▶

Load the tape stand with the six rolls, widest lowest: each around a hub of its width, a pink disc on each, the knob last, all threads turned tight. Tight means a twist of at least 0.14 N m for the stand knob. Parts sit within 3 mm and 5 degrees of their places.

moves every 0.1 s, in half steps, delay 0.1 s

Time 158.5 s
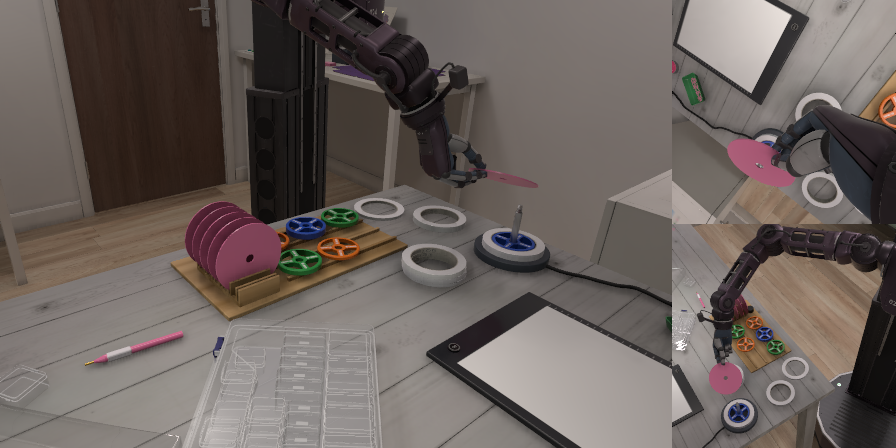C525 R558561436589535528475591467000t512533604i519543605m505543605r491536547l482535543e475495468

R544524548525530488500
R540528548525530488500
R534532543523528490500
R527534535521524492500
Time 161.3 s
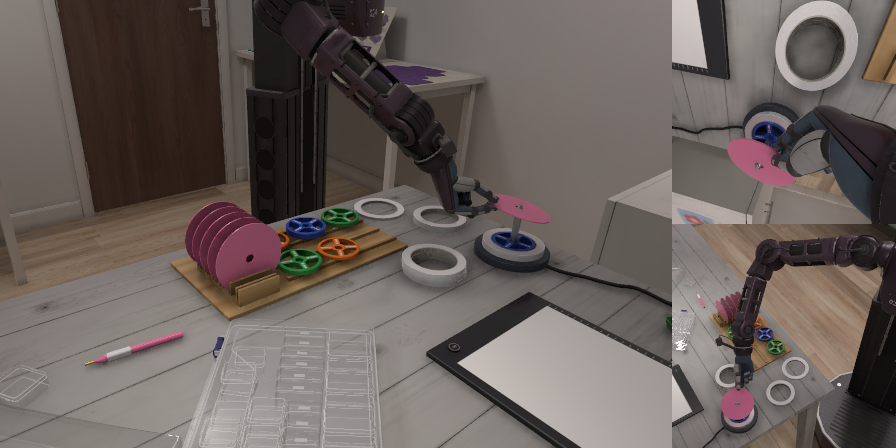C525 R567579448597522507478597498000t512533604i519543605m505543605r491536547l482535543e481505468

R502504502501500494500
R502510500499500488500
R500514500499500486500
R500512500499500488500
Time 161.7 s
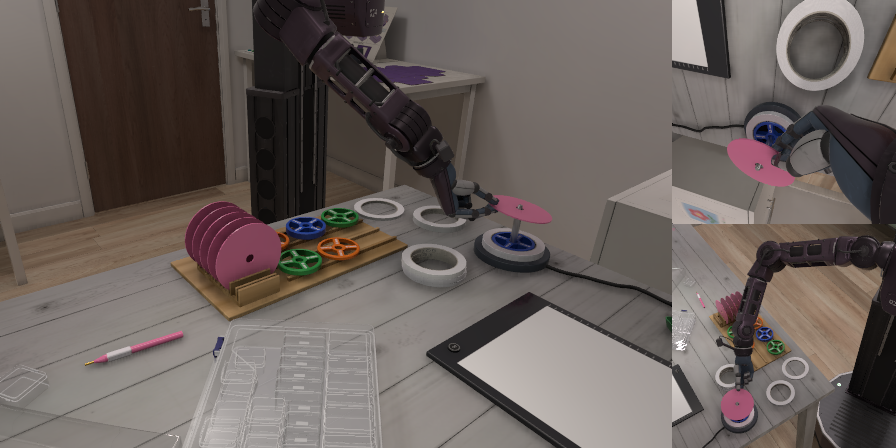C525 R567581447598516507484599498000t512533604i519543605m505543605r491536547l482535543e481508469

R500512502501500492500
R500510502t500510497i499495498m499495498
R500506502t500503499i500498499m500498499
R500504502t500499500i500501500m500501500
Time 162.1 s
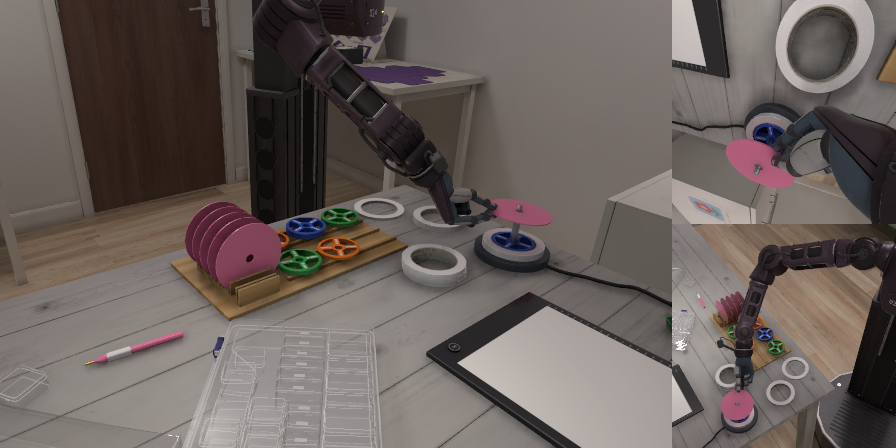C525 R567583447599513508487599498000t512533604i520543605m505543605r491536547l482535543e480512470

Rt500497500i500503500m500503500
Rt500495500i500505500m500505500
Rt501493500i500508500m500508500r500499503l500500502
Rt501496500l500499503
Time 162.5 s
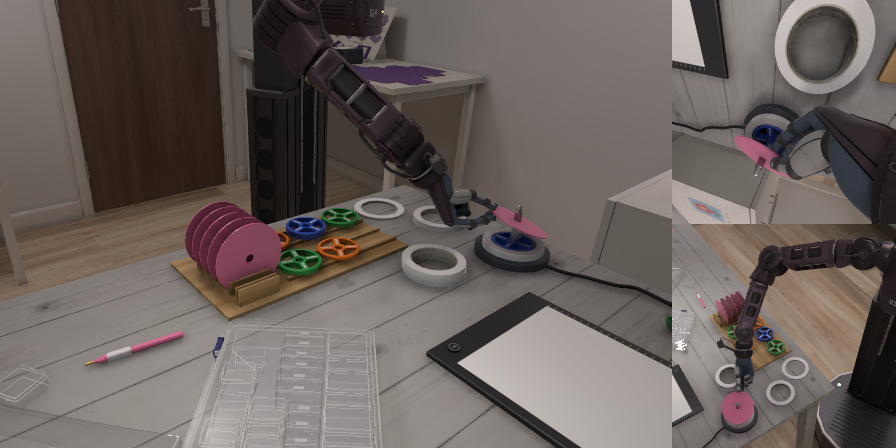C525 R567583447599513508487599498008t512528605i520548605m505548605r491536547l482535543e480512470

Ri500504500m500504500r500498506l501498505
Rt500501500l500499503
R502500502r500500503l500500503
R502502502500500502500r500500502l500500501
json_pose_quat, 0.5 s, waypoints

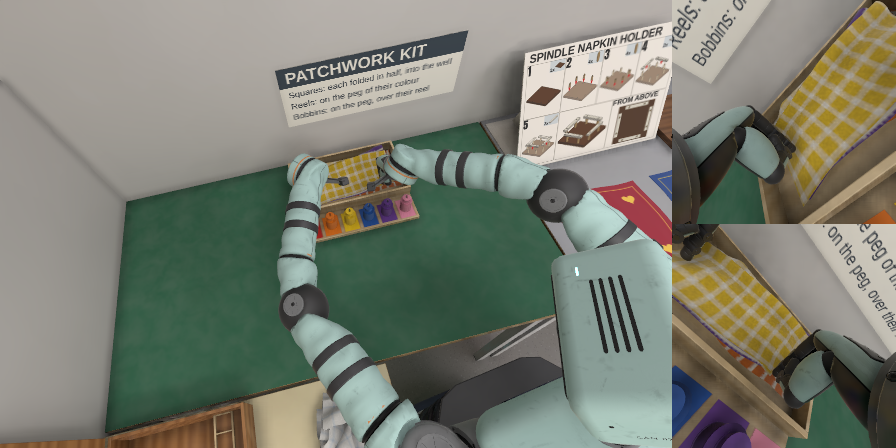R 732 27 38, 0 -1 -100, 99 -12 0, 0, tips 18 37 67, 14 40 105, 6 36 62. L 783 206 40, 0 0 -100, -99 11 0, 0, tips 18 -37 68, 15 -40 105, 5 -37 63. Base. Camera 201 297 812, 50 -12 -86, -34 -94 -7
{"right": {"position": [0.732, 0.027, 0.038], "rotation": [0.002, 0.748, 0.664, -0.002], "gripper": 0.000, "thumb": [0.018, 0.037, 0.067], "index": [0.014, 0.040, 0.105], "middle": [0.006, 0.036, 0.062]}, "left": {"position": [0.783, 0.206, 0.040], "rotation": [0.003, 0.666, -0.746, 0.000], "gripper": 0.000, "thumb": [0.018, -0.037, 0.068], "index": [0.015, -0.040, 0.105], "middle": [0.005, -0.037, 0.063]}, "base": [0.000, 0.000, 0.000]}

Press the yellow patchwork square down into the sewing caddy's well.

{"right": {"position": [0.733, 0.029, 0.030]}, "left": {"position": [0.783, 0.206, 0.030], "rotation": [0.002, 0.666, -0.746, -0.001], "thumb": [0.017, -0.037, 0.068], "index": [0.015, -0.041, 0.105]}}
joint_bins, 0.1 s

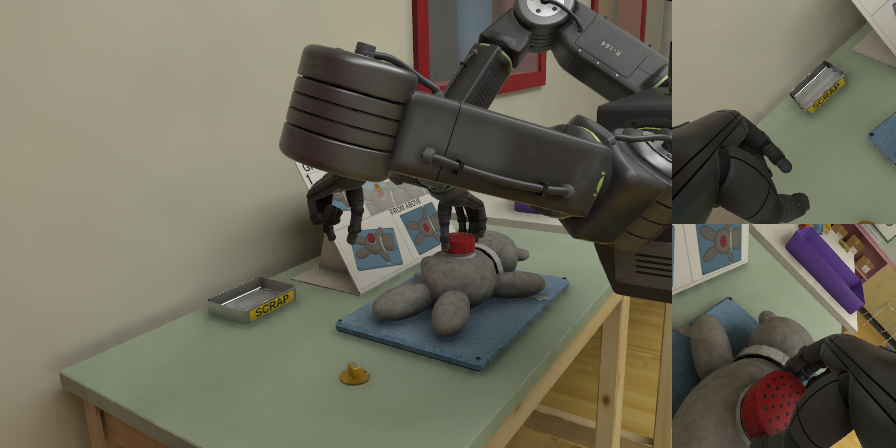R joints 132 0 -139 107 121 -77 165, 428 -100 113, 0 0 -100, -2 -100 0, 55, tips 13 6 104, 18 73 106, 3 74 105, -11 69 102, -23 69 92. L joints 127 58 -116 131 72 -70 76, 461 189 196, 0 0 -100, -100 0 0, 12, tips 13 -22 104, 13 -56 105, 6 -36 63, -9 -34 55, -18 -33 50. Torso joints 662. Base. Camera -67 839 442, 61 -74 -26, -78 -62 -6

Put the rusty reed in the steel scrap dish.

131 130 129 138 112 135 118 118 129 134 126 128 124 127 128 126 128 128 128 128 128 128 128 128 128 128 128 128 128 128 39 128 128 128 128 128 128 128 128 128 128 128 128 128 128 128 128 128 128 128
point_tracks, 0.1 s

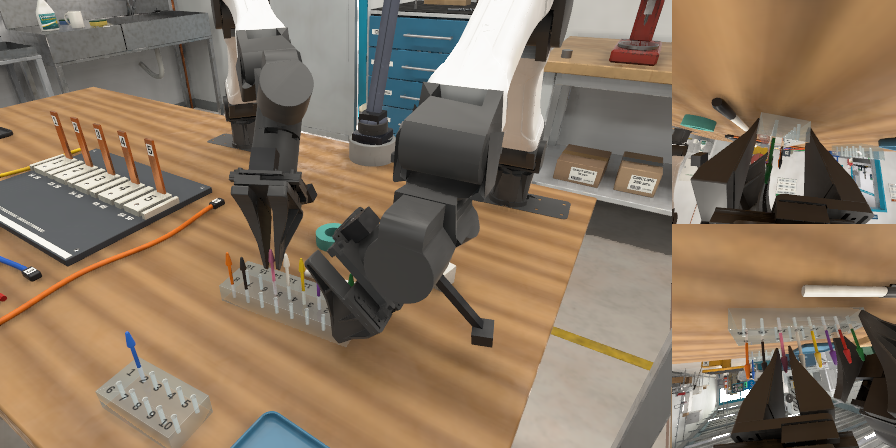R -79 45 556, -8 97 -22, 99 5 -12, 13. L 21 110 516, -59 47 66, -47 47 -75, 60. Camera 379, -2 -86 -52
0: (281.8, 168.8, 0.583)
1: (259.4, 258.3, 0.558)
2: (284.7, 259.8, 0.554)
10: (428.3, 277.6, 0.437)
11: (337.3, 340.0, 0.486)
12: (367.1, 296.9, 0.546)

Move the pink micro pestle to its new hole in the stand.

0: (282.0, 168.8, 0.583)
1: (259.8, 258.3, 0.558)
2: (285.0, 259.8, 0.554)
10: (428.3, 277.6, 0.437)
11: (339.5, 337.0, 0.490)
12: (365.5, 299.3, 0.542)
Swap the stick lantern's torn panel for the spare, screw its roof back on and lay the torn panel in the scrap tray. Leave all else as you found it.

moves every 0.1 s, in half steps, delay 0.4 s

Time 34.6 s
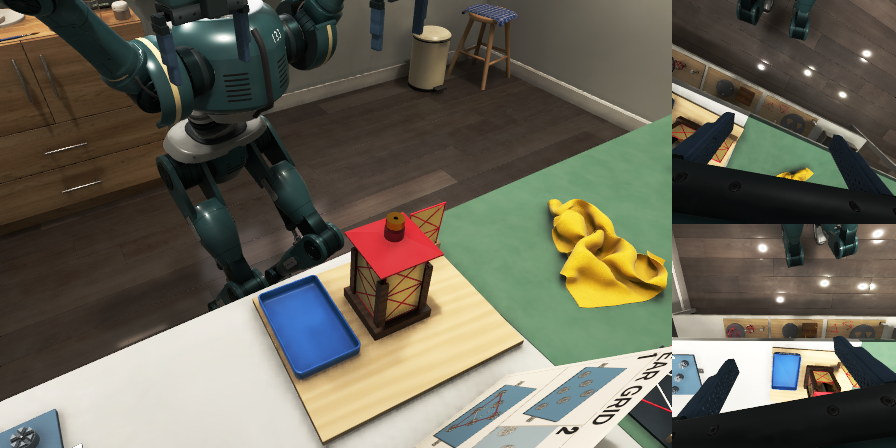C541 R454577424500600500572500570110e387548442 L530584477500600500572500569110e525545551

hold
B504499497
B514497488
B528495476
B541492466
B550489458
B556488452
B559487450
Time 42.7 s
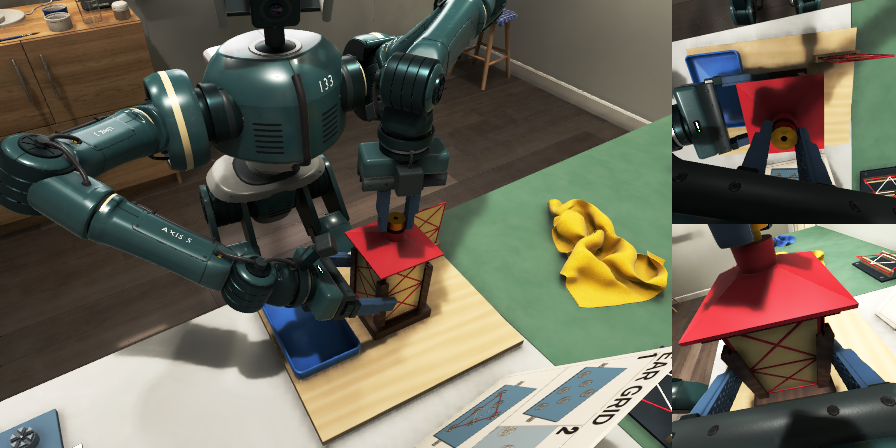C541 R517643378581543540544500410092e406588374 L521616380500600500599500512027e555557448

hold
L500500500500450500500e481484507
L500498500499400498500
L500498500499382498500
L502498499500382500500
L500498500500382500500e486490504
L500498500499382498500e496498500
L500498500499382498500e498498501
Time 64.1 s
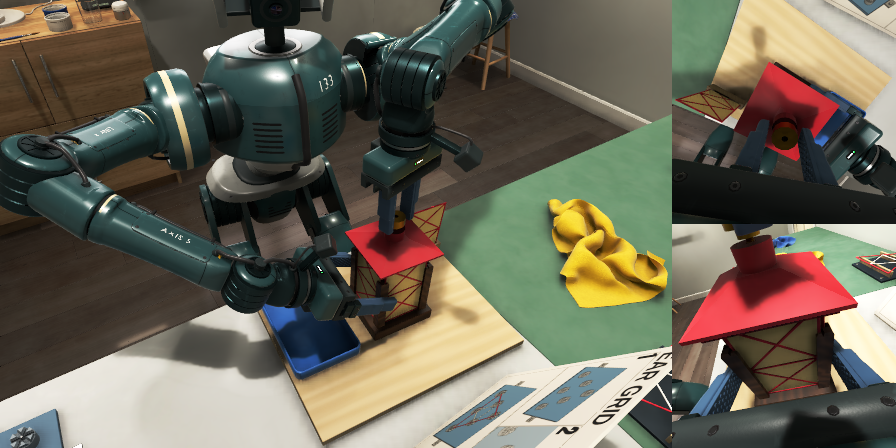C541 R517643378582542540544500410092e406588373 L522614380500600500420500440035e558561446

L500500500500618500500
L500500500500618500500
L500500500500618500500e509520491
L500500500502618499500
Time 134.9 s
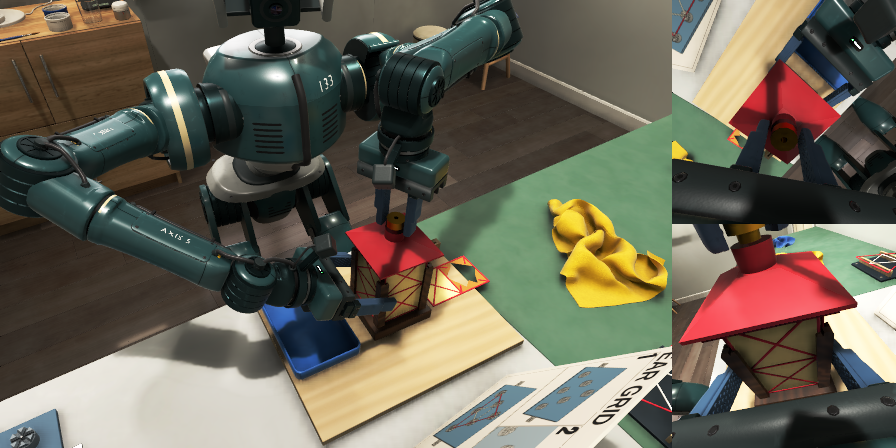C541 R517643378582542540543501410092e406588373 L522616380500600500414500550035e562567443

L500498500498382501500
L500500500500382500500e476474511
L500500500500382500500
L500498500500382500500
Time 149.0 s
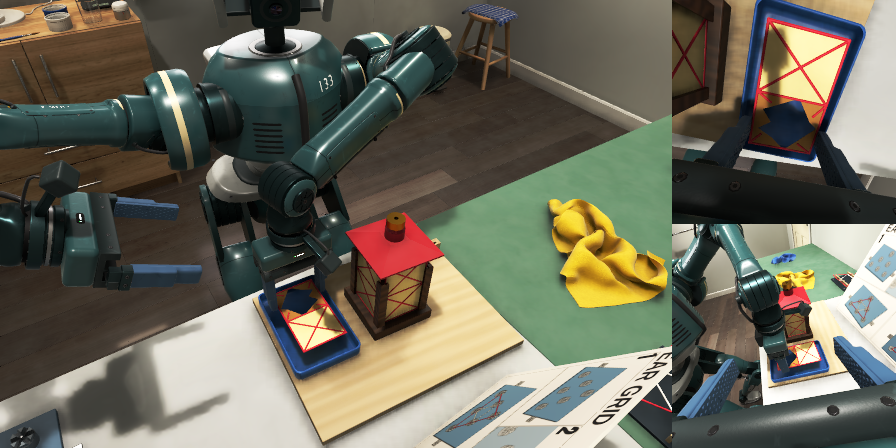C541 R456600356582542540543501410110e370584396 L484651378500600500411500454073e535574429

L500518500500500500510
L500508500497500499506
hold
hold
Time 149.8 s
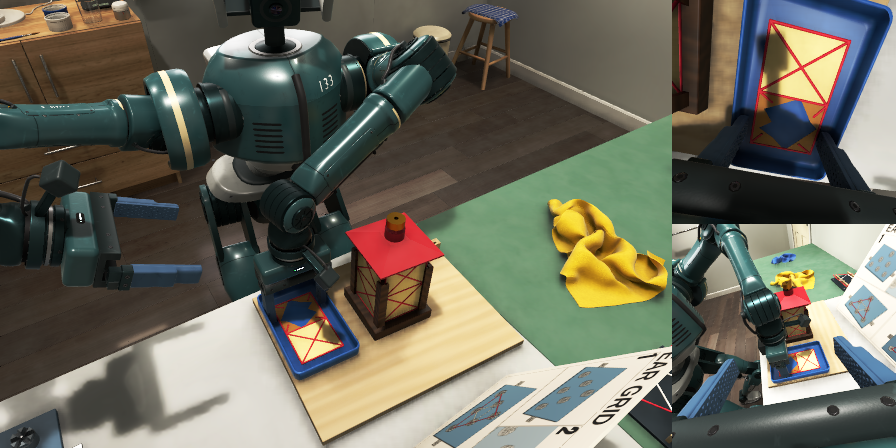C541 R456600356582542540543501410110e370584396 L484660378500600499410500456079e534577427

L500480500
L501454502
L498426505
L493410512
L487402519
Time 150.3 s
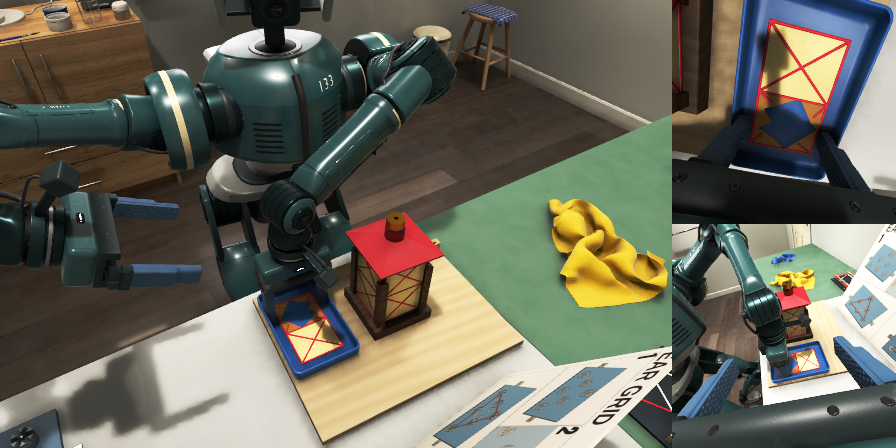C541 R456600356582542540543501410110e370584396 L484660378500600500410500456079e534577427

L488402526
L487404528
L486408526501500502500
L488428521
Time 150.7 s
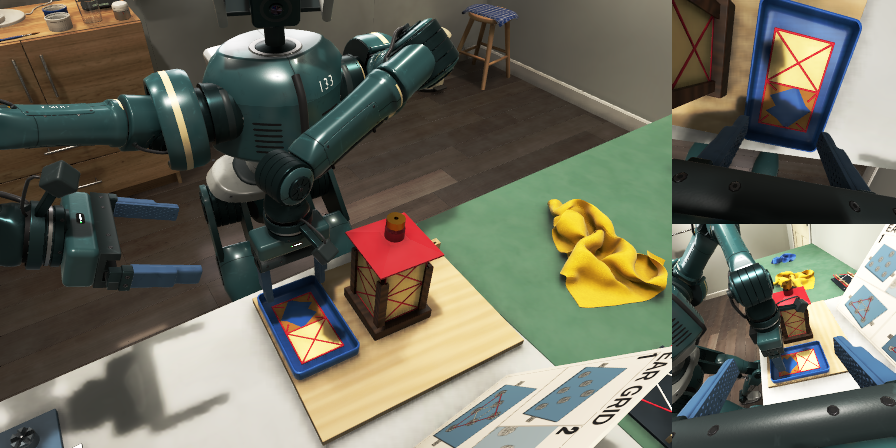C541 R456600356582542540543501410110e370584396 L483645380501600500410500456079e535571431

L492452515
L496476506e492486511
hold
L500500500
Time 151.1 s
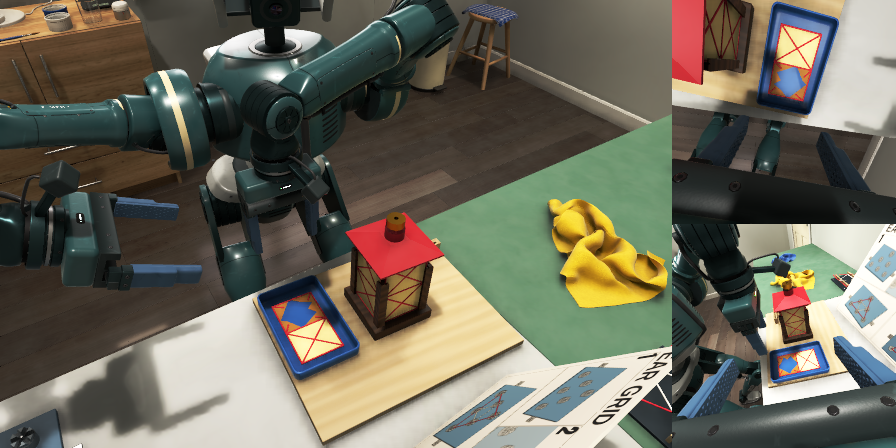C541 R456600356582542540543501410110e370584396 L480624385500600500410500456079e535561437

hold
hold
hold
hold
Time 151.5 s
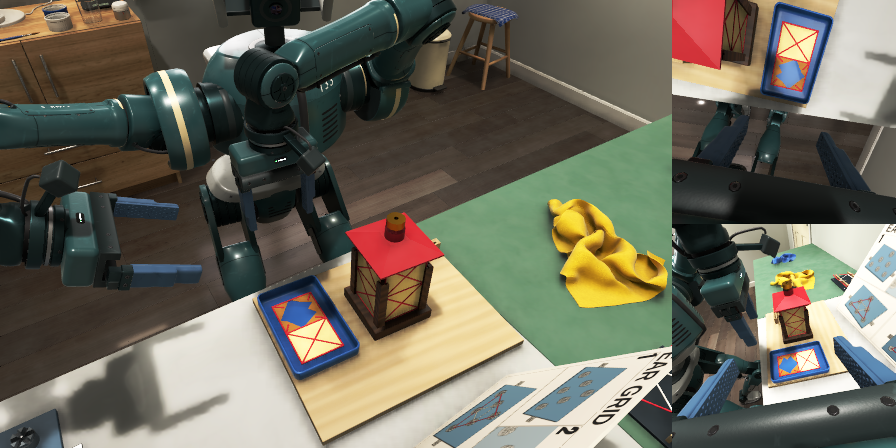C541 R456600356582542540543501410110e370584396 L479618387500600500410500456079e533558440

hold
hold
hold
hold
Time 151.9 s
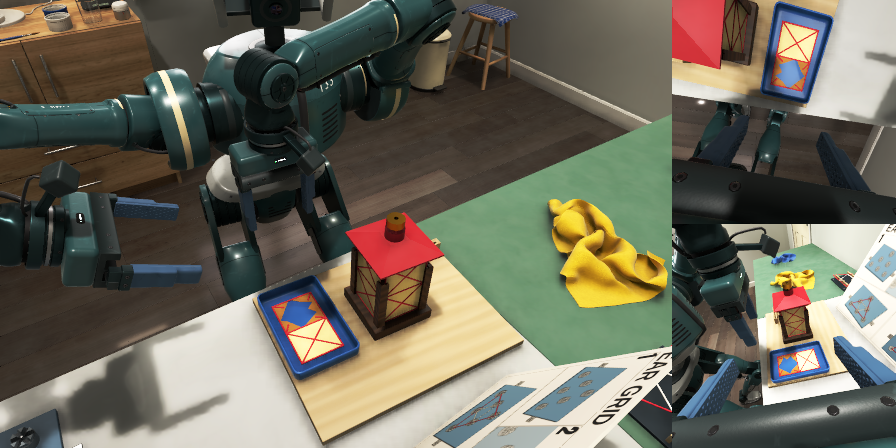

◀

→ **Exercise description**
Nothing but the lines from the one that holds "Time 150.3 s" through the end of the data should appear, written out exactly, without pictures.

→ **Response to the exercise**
Time 150.3 s
C541 R456600356582542540543501410110e370584396 L484660378500600500410500456079e534577427

L488402526
L487404528
L486408526501500502500
L488428521
Time 150.7 s
C541 R456600356582542540543501410110e370584396 L483645380501600500410500456079e535571431

L492452515
L496476506e492486511
hold
L500500500
Time 151.1 s
C541 R456600356582542540543501410110e370584396 L480624385500600500410500456079e535561437

hold
hold
hold
hold
Time 151.5 s
C541 R456600356582542540543501410110e370584396 L479618387500600500410500456079e533558440

hold
hold
hold
hold
Time 151.9 s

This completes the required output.